Smart Retailing Using IoT and Real-Time Analytics

  • Authors

    • Chloe King Senior Consultant, PwC, UK Author

    DOI:

    https://doi.org/10.67228/3071642X/IJCFDE-2022PII6U6S

    Published 11-04-2022

  • Smart Retailing, Internet of Things (IoT), Real-Time Analytics, Artificial Intelligence, Edge Computing, Cloud Computing, RFID, Customer Experience, Predictive Analytics, Retail Automation

    Issue

    Section

    Articles

    How to Cite

    King, C. (2022). Smart Retailing Using IoT and Real-Time Analytics. International Journal of Commerce, Finance and Digital Economy, 5(2), 01-16. https://doi.org/10.67228/3071642X/IJCFDE-2022PII6U6S
  • Abstract

    The Internet of Things (IoT) and real-time data analytics have revolutionized the retail sector, creating a smart, customer-centric environment that enables personalized shopping experiences, operational efficiency, and data-driven decision-making. Retail systems can have issues with over- or understocking, ineffective supply chain management, slow service times to customers, and lack of information regarding customer behaviors. Smart retailing is a solution that overcomes all these problems by combining the power of real-time analytics platforms with IoT sensors, Radio Frequency Identification (RFID), smart shelves, computer vision, cloud computing, and edge computing, as well as AI. These technologies allow for real-time stock tracking, self-service desks, demand prediction, individualised suggestions, real-time pricing and intelligent customer interaction. Real-time analytics also allows retailers to process large volumes of data in real-time to make more accurate decisions and minimize the costs of their operations.
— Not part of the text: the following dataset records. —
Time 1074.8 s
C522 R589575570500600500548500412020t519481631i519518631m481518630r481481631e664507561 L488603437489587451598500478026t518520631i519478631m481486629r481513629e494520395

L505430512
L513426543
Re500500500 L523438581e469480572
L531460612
This paper introduces a comprehensive study and development of smart retail systems powered by IoT and real-time analytics, covering the technological evolution, system architecture, applications, challenges as well as research motivations. The research underscores the need for comprehensive, interdependent smart devices and robust analytical tools to create smart retail spaces, which can adapt to market dynamics and consumer choices in real time. In addition, the paper highlights the existing challenges, such as data privacy, cybersecurity threats, interoperability concerns, scalability, and implementation cost, which inspire future research on creating secure, scalable, and AI-integrated smart retail ecosystems for the next generation of digital commerce.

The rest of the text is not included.